Solitary wave solutions as inverse problem

	Computational Mathematics Seminar Series
	Solitary wave solutions as inverse problem
	Tchavdar Marinov, Southern University at New Orleans
	Assistant Professor of Mathematics
	Johnston Hall 338 February 07, 2012 - 03:30 pm
Abstract: A special numerical technique has been developed for identification of solitary wave solutions of Boussinesq and Korteweg--de Vries equations. Stationary localized waves are considered in the frame moving to the right. The original ill-posed problem is transferred into a problem of the unknown coefficient from over-posed boundary data in which the trivial solution is excluded. The Method of Variational Imbedding is used for solving the inverse problem. The generalized sixth order Boussinesq equation is considered for illustrations.

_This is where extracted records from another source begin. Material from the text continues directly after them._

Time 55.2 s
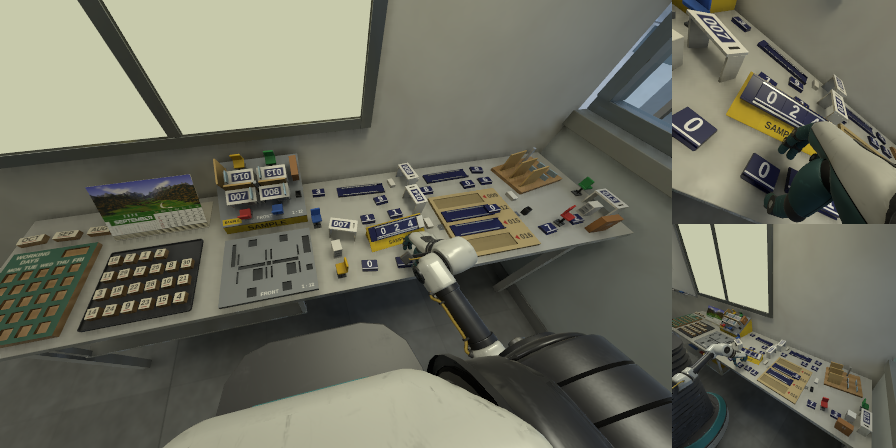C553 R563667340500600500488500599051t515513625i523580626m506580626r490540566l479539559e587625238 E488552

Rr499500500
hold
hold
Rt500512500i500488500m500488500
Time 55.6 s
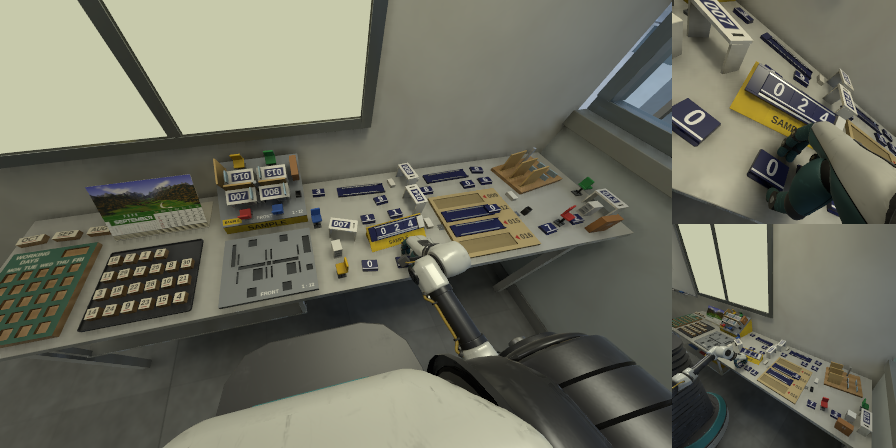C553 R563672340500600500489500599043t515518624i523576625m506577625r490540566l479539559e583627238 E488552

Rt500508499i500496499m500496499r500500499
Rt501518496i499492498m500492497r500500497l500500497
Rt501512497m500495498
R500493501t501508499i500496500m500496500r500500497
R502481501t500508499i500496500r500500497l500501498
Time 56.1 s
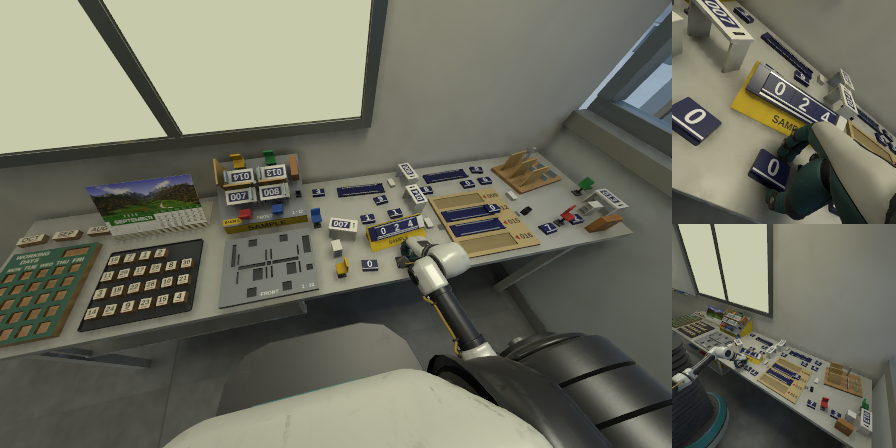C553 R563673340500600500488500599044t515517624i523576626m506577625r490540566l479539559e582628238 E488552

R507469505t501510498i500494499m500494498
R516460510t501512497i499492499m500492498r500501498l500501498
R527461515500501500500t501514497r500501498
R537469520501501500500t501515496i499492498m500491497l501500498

Speaker's Bio: Dr. Marinov is an assistant professor of mathematics at Southern University, New Orleans. He has a Ph.D. degree in Applied Mathematics from Bulgarian Academy of Science and a Ph.D. degree in Mathematics from the University of Louisiana, Lafayette, two years postdoctoral research in Saitama Institute of Technology, Japan, and one year of research in University of Alberta, Canada, His main research interests are in the areas of Differential Equations and Numerical Analysis, especially Inverse and Ill-posed problems. His hobby is connected with Statistics.

Refreshments will be served.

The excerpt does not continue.